Since then other projects, such as KDE, have borrowed heavily from the codes to produce their own versions. A community-based code would need few modifications to be just as effective.
These codes of conduct define the expected behavior of anyone in a project. They put people on notice that they are expected not only to be polite, but to act collaboratively and constructively as well. “The important goal,” the Ubuntu community code suggests, “is not to avoid disagreements or differing views but to resolve them constructively.”
To those with no familiarity with such codes, they might seem as meaningless as a mission statement. However, the point of a code of conduct is not to demand or to promise perfect obedience, but to keep everyone focused on their common goal — in the case of the community, the effort to build and maintain a completely free operating system. In practice, they allow small bits of waspishness, but avoid obsessive feuds.
Moreover, a person’s willingness to abide by a code of conduct provides a convenient indicator of how to regard or handle their comments. Those who refuse to subscribe to the code would be acknowledging that they place a low priority on common goals, and therefore are not worth listening to. Similarly, if someone subscribes to the code then breaks it, then the community has a common frame of reference to call them to account and to justify ignoring them.
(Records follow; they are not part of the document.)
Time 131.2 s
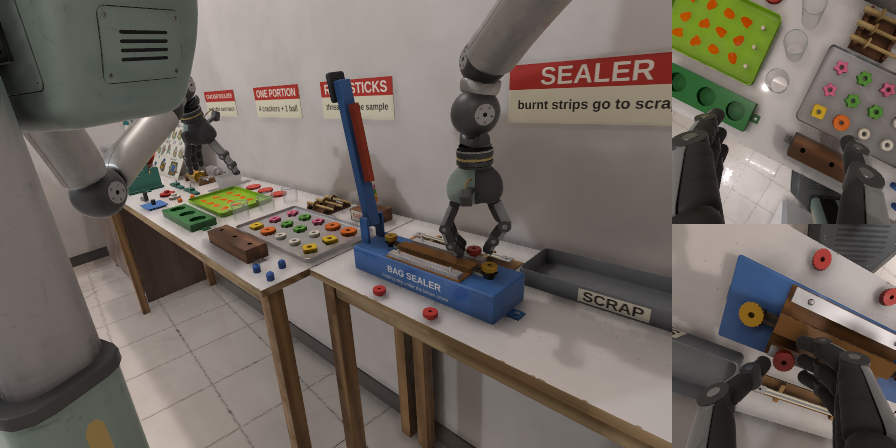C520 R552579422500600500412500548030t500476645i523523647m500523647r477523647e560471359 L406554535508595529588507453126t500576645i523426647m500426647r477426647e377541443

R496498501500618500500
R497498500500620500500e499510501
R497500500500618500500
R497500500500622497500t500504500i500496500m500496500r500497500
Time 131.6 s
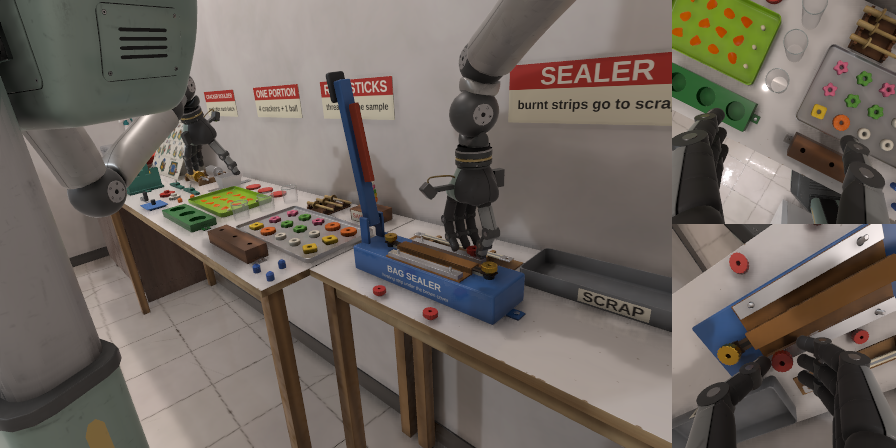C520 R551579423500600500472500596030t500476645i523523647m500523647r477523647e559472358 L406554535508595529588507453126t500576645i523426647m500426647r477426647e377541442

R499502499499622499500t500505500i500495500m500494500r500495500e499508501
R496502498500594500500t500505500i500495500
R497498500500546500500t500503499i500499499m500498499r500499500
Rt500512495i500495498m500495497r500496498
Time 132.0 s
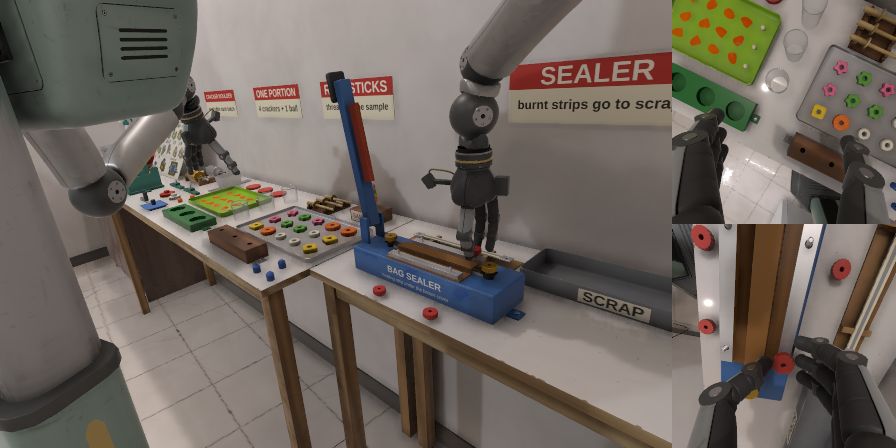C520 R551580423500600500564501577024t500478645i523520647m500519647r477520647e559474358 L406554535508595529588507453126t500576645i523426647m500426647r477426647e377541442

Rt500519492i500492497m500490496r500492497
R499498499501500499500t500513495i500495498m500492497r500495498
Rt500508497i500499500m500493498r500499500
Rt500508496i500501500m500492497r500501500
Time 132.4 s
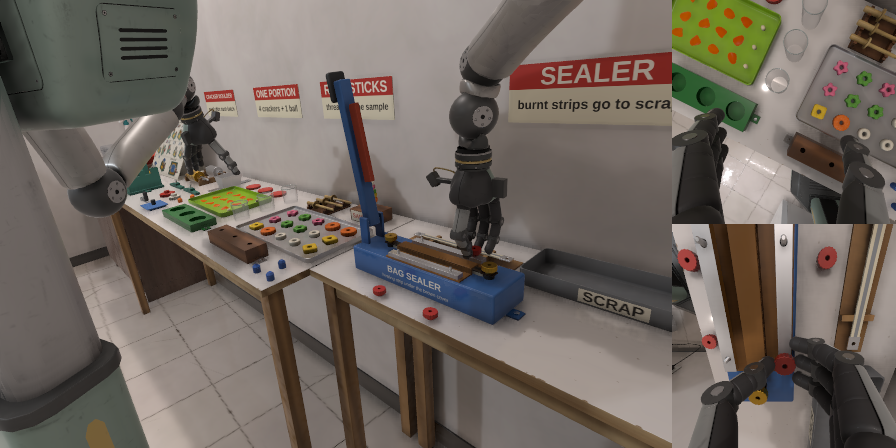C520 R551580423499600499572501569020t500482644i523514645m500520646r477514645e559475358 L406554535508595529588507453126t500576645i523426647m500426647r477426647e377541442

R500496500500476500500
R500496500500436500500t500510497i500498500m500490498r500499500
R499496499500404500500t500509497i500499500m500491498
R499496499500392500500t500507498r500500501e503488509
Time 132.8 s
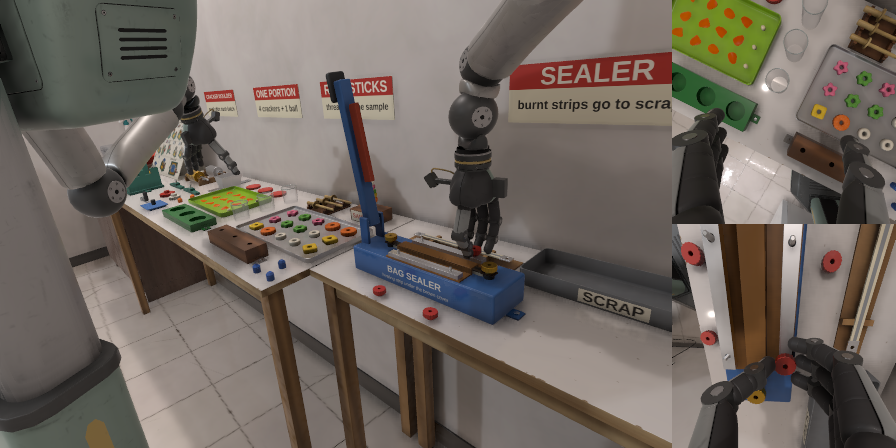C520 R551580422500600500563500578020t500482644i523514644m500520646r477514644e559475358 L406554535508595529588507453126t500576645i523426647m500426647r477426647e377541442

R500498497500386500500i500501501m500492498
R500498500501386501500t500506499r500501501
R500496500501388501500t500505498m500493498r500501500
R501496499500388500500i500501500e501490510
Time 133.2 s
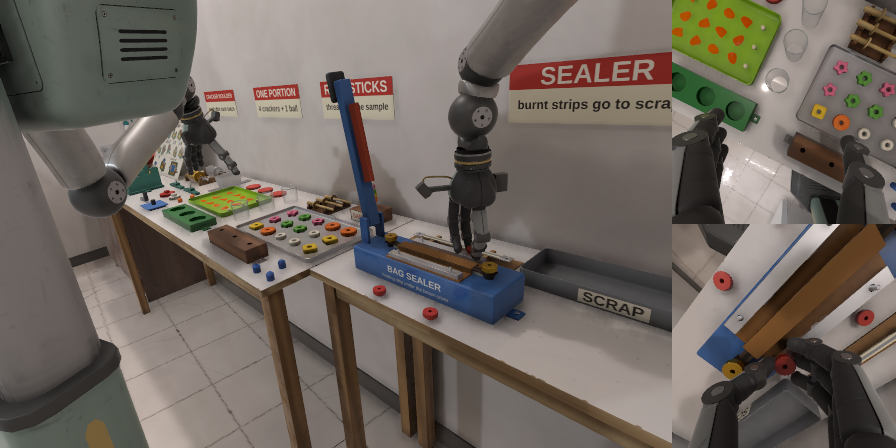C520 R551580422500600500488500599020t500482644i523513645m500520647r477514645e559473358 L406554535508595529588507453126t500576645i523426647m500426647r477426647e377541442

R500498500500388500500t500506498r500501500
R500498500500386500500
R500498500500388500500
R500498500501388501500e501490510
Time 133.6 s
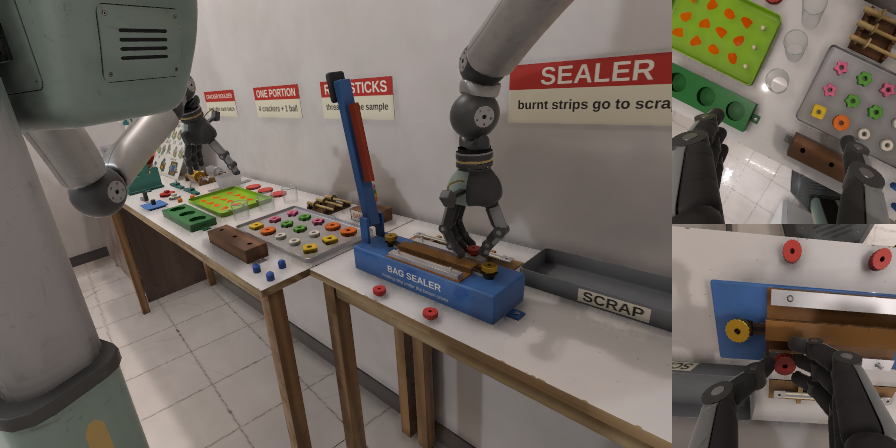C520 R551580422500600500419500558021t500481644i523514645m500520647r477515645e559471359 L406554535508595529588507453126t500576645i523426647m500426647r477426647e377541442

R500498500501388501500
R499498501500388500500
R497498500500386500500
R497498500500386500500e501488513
The FOSS community is diverse enough that it can probably survive without a common code of conduct. However, the result might very well be like refusing to use a spam filter on your email: You can still function, but you have to spend an increasing amount of time dealing with annoying irrelevancies, and less time being productive.
I suggest that we use a code of conduct as a spam filter against this growing mean-spiritedness, then get on with more satisfying and important business.